A graphical user interface (GUI), shown in Fig. 3, was developed in LabVIEW to provide user programmability over key system parameters, such as stimulation voltage (VCAP) and current limits (LimP/LimN), stimulation pulse width (TP/TW/TN) and frequency (PPD), stimulation site selection (ESel), and charging/stimulation enable signals (VCH/StimEN). These parameters are then transmitted to an onboard MSP430 microcontroller (Texas Instruments, Dallas, TX) via a USB to UART connector, where the data is deciphered, successful transmission is verified, and the stimulation commands are executed.

A. Capacitor Charging Front End

The capacitor charging front end consists of a commercial flyback DC/DC converter specially designed for charging capacitive loads. The energy efficiency of the LT3484 is dependent on a number of factors, including output voltage, series resistance, and average input current. Since the desired output voltage was an order of magnitude lower than the manufacturer suggested value, it was important to adjust the other factors to ensure nominal energy efficiency. It was also important to utilize fast switches and diodes to reduce the reverse recovery time and reverse current losses, which can further degrade energy efficiency.
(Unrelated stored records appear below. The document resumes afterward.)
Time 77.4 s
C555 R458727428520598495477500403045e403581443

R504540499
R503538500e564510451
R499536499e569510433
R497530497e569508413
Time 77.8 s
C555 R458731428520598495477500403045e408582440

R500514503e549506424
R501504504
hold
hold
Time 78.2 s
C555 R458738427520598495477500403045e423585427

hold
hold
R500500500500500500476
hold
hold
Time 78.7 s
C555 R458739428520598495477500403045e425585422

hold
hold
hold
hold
To control charging, the MSP430 provides an enable signal to the capacitor charger. During a charging interval, the microcontroller monitors a fraction of the output voltage, digitizing and comparing that value to the value, VCAP, received from the GUI. Once the desired output voltage is reached, charging is disabled and the next capacitor is switched in to begin charging. The system cyclically charges all capacitors in the bank until all of them are charged.

B. Capacitive Stimulator

Stimulation is also controlled via the GUI, providing user programmability to the various parameters shown in Fig. 3a. Programmability is a crucial requirement in research and development stage stimulators to provide a platform for complete analysis of various parameters as well as flexibility in treatment options. Once programmed, the microcontroller can autonomously perform the desired stimulation until a command is sent for the system to be reprogrammed.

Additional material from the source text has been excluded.